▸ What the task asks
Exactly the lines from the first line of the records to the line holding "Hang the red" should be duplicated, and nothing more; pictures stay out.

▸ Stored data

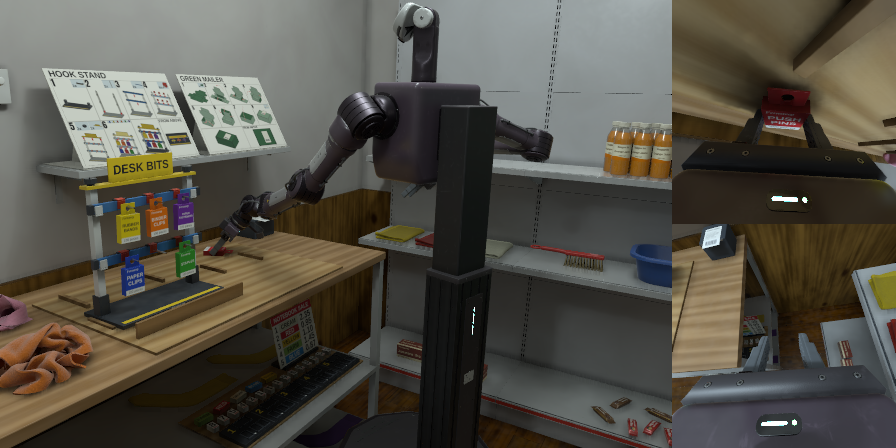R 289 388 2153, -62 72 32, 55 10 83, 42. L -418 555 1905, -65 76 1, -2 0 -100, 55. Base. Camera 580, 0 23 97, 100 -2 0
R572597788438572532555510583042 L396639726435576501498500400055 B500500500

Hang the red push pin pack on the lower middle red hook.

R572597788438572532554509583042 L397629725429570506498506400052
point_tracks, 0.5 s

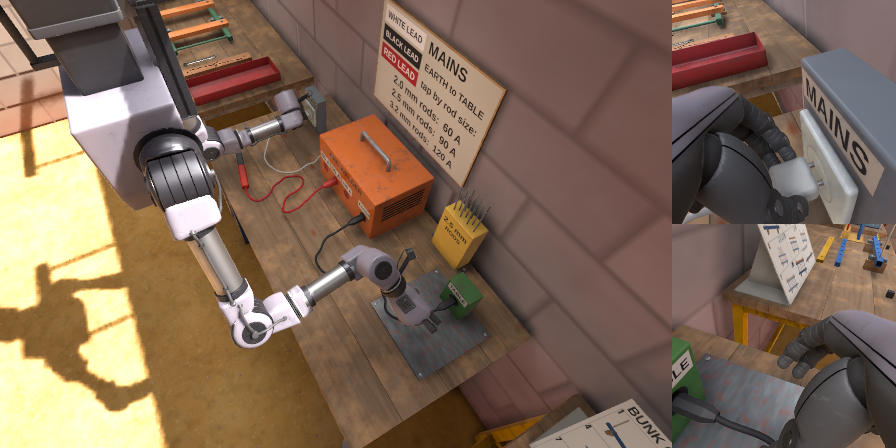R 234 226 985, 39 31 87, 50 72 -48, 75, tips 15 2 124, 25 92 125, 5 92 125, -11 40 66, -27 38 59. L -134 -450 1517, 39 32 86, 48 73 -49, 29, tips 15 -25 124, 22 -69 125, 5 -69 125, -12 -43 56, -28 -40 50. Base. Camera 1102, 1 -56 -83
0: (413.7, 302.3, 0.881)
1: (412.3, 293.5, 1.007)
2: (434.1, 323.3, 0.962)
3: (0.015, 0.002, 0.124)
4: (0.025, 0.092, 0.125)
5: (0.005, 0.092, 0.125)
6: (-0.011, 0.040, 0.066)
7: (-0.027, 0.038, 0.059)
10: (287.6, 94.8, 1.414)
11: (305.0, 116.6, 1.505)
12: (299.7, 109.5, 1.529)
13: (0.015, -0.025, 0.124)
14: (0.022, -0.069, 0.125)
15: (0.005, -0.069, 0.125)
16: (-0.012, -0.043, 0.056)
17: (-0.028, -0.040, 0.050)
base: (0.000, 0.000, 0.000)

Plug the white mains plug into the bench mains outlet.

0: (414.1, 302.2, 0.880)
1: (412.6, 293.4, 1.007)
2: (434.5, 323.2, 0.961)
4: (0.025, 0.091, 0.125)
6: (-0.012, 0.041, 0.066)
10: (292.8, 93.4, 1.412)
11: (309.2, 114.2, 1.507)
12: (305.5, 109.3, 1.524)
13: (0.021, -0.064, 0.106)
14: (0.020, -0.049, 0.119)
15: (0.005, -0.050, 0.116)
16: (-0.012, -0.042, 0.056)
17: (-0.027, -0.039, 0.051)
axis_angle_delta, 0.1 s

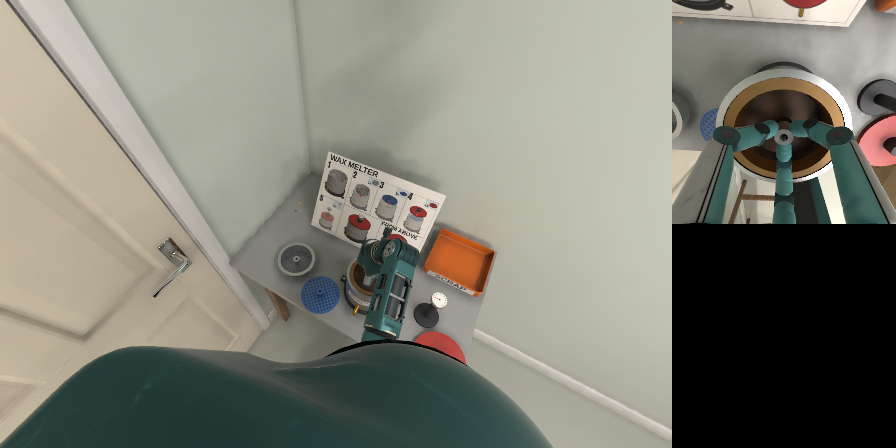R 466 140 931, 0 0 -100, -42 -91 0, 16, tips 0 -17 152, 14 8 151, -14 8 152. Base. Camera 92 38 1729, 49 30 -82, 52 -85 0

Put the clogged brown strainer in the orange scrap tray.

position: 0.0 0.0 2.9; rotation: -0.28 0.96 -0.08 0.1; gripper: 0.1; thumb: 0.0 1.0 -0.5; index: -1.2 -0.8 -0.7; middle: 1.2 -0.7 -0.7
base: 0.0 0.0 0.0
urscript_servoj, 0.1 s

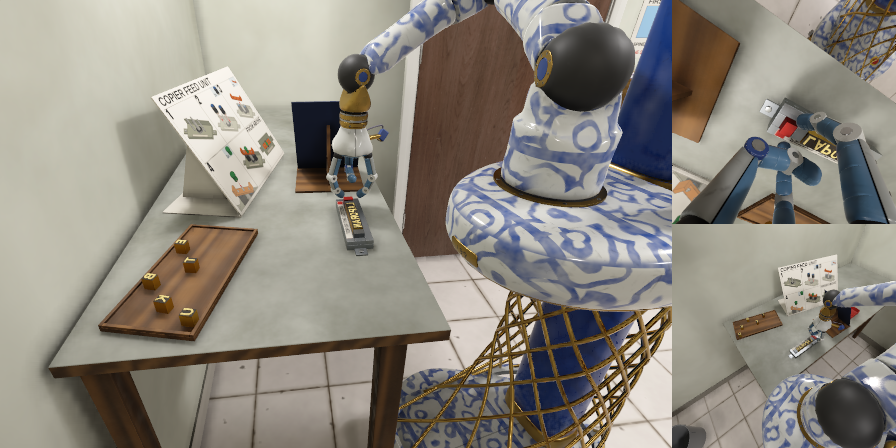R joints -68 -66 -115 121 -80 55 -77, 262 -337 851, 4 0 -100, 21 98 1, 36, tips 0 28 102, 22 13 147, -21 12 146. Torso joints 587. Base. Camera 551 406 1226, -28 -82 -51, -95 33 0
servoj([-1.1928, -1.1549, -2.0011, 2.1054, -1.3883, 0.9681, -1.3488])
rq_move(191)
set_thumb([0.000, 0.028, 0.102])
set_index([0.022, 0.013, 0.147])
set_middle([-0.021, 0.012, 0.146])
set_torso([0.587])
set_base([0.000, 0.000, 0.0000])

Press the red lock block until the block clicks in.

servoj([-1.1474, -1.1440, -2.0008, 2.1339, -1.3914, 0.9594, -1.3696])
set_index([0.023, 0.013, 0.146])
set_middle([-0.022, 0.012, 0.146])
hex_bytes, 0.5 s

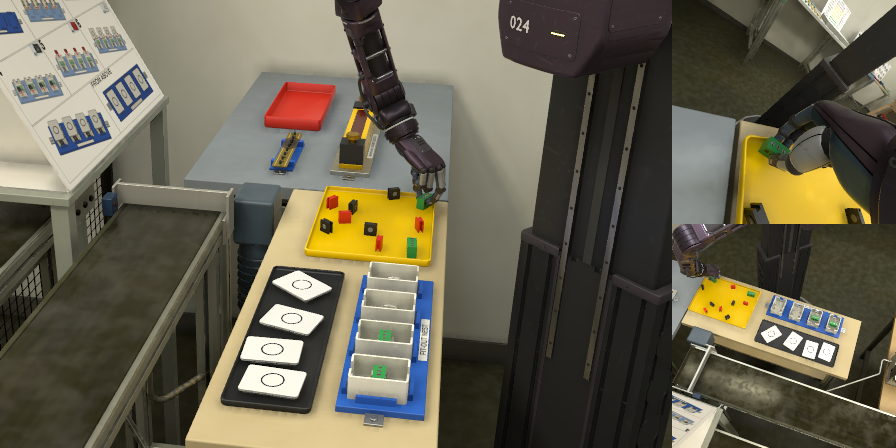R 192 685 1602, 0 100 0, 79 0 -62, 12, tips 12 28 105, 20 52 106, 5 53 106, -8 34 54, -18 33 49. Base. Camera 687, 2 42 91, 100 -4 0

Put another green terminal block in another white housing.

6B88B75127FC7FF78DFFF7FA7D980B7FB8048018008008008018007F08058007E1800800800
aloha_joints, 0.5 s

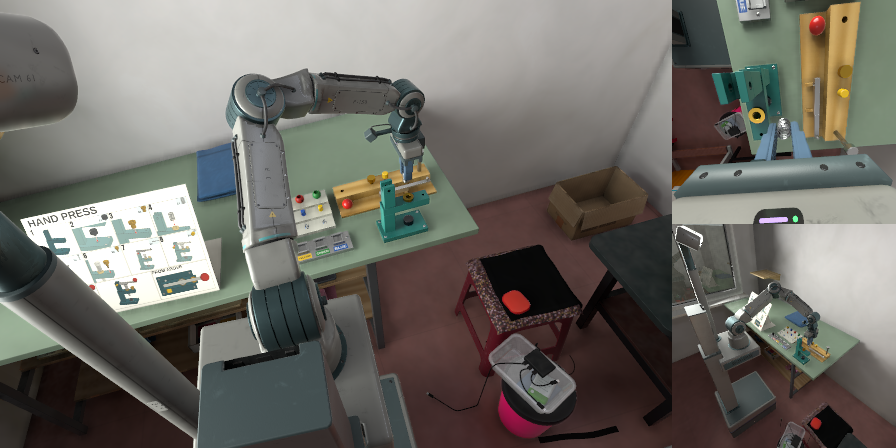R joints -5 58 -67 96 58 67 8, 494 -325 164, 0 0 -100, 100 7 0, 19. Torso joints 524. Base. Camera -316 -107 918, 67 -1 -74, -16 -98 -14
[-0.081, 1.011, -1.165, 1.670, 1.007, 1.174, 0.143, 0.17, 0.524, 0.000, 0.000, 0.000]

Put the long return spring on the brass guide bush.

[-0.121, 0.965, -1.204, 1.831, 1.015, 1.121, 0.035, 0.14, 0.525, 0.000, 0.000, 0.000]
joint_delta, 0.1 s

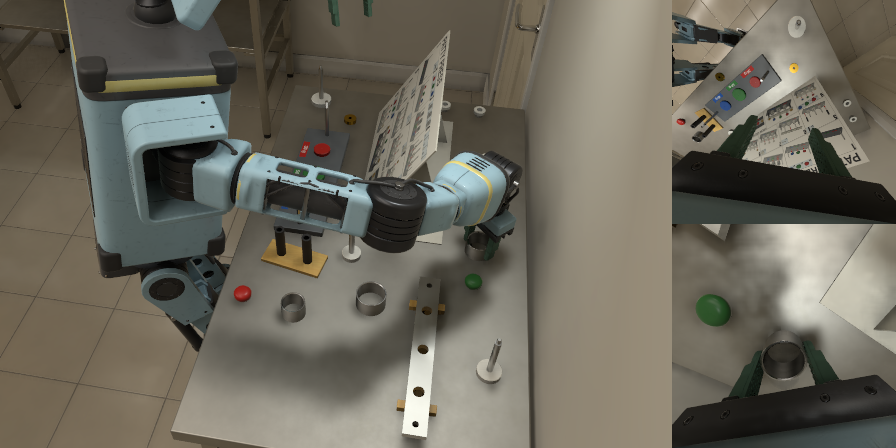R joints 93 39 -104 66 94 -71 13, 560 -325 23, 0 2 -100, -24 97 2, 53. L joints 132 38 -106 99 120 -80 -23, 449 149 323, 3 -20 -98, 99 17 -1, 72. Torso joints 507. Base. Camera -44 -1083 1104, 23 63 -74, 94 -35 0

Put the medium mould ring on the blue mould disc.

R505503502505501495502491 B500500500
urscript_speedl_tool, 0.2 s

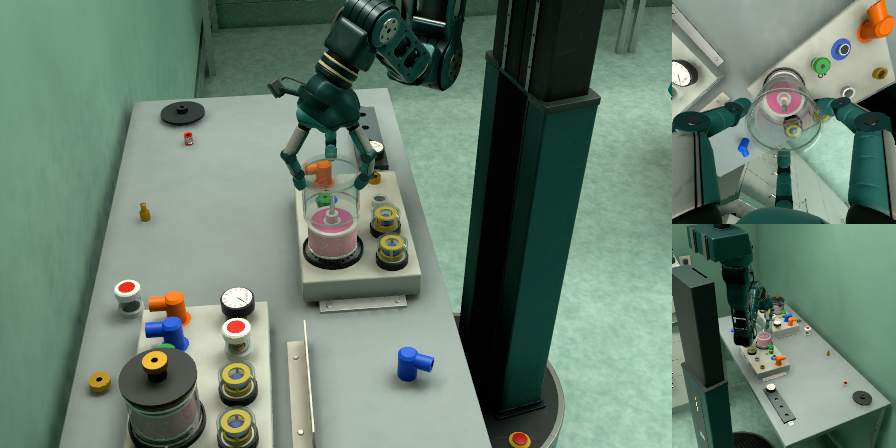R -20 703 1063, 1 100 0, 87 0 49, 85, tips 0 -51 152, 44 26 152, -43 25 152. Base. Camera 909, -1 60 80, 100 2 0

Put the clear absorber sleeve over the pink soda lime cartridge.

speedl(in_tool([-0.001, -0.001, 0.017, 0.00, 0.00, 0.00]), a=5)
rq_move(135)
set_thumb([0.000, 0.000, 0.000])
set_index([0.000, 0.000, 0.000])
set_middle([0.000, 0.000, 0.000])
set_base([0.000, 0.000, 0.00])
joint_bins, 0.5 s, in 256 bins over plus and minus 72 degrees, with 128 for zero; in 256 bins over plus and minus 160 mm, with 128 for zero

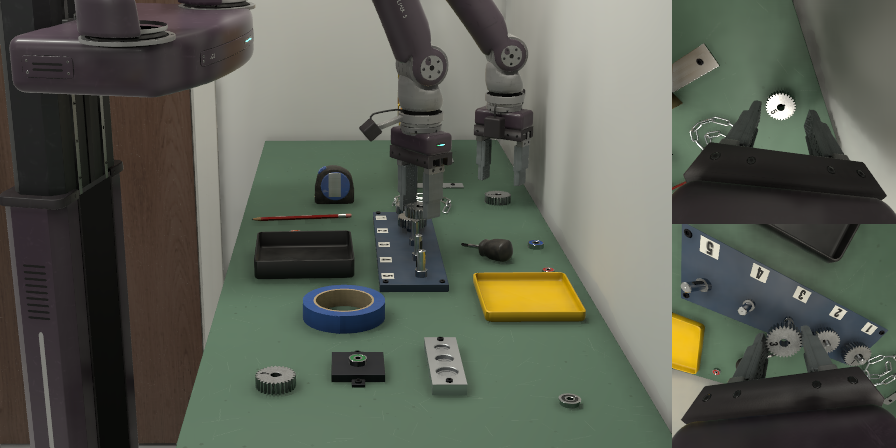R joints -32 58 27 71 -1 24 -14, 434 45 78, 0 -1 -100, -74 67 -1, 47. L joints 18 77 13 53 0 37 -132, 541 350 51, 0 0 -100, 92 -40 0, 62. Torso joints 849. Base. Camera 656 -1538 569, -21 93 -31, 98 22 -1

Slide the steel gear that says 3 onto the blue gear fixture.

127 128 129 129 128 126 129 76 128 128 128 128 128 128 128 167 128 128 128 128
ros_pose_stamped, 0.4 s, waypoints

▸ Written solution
R 289 388 2153, -62 72 32, 55 10 83, 42. L -418 555 1905, -65 76 1, -2 0 -100, 55. Base. Camera 580, 0 23 97, 100 -2 0
R572597788438572532555510583042 L396639726435576501498500400055 B500500500

Hang the red push pin pack on the lower middle red hook.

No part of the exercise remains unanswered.